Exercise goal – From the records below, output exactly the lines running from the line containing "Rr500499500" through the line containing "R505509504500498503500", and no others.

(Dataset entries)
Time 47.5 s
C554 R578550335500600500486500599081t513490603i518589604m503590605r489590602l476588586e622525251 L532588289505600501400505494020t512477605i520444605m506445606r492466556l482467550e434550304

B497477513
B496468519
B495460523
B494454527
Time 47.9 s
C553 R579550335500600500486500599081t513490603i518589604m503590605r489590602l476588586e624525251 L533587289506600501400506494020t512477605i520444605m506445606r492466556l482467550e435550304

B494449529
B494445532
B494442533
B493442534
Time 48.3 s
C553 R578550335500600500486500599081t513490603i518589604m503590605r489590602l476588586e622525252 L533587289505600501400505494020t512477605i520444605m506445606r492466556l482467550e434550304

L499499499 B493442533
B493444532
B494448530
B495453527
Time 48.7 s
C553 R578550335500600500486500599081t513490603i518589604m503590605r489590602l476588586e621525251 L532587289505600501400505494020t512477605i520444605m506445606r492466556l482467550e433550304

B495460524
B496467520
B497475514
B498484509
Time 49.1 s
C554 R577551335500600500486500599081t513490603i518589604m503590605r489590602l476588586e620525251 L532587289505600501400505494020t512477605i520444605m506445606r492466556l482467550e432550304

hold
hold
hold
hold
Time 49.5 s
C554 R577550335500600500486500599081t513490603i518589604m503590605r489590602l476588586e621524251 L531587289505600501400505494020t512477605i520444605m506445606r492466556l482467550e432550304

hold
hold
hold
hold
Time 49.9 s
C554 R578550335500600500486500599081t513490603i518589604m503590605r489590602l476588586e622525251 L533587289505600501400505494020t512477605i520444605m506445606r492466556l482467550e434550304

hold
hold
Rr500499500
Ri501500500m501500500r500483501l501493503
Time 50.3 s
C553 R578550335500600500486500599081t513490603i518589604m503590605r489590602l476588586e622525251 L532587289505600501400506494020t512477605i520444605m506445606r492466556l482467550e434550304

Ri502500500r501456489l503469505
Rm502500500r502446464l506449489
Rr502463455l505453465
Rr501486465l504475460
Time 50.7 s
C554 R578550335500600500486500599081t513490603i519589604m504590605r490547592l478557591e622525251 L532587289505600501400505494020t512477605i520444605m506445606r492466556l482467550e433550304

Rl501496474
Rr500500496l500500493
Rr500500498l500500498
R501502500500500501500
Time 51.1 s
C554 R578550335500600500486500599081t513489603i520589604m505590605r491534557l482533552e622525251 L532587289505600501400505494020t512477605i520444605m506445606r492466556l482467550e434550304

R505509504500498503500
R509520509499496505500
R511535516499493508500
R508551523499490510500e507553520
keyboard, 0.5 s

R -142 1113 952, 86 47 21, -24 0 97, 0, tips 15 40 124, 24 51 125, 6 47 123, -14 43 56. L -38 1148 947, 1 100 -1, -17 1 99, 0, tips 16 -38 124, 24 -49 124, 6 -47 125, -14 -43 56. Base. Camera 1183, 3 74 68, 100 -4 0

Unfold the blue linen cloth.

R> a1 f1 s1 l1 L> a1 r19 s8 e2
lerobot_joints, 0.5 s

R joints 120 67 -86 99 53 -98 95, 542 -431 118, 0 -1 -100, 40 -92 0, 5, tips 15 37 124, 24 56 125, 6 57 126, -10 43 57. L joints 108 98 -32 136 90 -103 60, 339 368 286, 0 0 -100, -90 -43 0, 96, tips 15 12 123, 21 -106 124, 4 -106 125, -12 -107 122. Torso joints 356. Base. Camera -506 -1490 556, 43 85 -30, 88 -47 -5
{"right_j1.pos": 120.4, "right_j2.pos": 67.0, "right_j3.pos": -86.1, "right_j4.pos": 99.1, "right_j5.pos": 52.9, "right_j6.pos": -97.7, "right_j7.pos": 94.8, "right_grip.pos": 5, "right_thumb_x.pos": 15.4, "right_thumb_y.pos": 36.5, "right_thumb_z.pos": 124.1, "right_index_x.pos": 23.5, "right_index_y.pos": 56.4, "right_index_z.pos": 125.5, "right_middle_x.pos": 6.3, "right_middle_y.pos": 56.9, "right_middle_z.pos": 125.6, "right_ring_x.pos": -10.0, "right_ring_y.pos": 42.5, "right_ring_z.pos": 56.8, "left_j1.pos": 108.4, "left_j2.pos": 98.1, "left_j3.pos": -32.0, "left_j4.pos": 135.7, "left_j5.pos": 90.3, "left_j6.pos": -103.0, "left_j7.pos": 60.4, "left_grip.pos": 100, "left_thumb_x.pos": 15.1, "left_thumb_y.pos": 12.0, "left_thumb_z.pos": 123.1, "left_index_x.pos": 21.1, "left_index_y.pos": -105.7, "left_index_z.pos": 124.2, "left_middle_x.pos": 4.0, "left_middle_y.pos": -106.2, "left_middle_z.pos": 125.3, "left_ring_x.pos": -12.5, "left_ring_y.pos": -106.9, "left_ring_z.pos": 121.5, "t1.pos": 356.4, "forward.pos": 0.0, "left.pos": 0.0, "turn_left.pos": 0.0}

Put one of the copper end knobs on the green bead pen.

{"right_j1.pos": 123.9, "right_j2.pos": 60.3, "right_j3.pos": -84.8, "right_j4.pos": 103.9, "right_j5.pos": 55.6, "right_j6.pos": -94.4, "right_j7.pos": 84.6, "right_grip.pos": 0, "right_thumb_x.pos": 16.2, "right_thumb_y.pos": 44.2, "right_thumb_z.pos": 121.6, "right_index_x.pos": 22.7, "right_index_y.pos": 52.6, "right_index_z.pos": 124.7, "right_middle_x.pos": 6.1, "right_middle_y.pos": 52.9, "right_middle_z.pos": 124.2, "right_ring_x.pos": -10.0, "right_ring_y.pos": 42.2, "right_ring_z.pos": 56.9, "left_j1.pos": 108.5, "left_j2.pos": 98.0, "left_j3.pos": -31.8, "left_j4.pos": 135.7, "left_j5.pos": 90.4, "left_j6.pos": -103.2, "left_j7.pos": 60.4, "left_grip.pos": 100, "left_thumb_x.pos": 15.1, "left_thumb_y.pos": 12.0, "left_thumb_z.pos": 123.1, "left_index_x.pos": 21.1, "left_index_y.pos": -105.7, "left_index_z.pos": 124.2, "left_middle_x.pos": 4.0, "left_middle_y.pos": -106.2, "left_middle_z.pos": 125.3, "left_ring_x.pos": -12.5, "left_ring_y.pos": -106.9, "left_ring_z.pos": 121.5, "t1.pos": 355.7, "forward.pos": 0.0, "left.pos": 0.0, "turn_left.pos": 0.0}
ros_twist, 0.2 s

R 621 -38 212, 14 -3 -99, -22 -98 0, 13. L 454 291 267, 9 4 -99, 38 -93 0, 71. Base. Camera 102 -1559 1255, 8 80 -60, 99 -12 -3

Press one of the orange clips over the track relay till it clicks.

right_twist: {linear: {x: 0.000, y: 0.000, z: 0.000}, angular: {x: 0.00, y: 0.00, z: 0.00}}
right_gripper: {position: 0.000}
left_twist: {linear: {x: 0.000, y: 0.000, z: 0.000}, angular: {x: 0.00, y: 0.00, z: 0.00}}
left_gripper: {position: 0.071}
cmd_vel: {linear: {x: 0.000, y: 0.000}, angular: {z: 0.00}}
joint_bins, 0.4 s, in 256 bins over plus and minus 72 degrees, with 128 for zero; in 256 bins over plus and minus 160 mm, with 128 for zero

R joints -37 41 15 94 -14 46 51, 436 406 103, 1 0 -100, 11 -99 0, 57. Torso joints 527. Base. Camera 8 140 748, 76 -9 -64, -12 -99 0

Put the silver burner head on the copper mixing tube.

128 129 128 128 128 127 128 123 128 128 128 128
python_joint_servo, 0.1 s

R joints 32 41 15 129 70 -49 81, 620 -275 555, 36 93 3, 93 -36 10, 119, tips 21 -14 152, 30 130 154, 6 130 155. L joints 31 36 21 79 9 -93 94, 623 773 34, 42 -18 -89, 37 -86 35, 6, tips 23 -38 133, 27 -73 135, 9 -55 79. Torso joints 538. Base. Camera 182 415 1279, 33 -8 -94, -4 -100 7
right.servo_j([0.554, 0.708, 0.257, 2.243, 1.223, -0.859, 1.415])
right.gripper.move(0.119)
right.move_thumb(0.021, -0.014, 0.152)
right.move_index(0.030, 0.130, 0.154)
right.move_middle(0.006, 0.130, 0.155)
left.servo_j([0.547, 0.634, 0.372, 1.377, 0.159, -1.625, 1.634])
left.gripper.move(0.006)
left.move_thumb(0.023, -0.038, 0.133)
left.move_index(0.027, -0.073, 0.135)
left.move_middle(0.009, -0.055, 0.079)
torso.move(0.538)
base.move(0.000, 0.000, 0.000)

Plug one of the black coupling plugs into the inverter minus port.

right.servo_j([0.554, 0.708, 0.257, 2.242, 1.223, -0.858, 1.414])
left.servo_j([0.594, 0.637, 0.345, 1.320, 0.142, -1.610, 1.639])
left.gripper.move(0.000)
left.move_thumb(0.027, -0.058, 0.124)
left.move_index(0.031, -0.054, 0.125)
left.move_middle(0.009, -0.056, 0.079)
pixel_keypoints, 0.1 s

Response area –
Rr500499500
Ri501500500m501500500r500483501l501493503
Time 50.3 s
C553 R578550335500600500486500599081t513490603i518589604m503590605r489590602l476588586e622525251 L532587289505600501400506494020t512477605i520444605m506445606r492466556l482467550e434550304

Ri502500500r501456489l503469505
Rm502500500r502446464l506449489
Rr502463455l505453465
Rr501486465l504475460
Time 50.7 s
C554 R578550335500600500486500599081t513490603i519589604m504590605r490547592l478557591e622525251 L532587289505600501400505494020t512477605i520444605m506445606r492466556l482467550e433550304

Rl501496474
Rr500500496l500500493
Rr500500498l500500498
R501502500500500501500
Time 51.1 s
C554 R578550335500600500486500599081t513489603i520589604m505590605r491534557l482533552e622525251 L532587289505600501400505494020t512477605i520444605m506445606r492466556l482467550e434550304

R505509504500498503500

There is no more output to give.